Bitmeyen bir senfoni gibi, "çocuk sahibi olmak" hemen bütün evli insanların ortak rüyasıdır. Çocuğu en iyi bir şekilde yetiştirmek, onu en iyi okullarda okutmak, hayatta başarılı olmasını sağlamak en büyük anne-baba hayallerindendir. Ancak bu hayal ettiğiniz kalıplara uymayan ve sizi her durumda zorlayan bir çocuğunuz varsa? Kıpır kıpır yerinde duramayan, motor takmış gibi ortalıkta dolaşan, kapılara, pencerelere, düz duvara tırmanan bir çocuk... Unutkan, dağınık, dikkatsiz bir çocuk... Söz dinlemeyen, sakar ve kendini tehlikeye atan bir çocuk varsa?
Dikkat Eksikliği ve Hiperaktivite Bozukluğu (DEHB); Aşırı hareketlilik, dikkatsizlik ve dürtüsellik belirtileri ile ortaya çıkan bir psikiyatrik hastalıktır. Genetik yatkınlığın yanı sıra beynin ve nörokimyasal maddelerin dengesizliği ile ilgilidir.
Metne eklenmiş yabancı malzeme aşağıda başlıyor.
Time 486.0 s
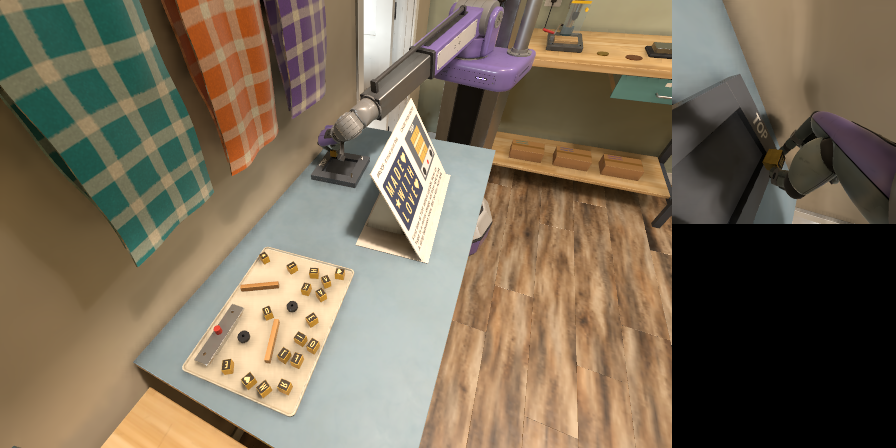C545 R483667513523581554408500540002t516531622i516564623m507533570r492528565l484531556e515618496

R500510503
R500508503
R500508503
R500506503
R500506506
Ana okul veya ilkokul çağında ailenin ve öğretmenlerin dikkatini çeker. Aslında zekası normal veya normalin üstünde de olabilir. Ancak arkadaşlarına göre belirgin bir başarısızlığı vardır. Hatalı bir şekilde geri zekalı diye damgalanabilir. Ders çalışmadığı ve çalıştırmadığı için hem öğretmenler hem de arkadaşları tarafından itelenir. Söz dinleme sorunu nedeniyle aile tarafından hırpalanabilir. Bu nedenle dayak yiyen çok çocuk vardır.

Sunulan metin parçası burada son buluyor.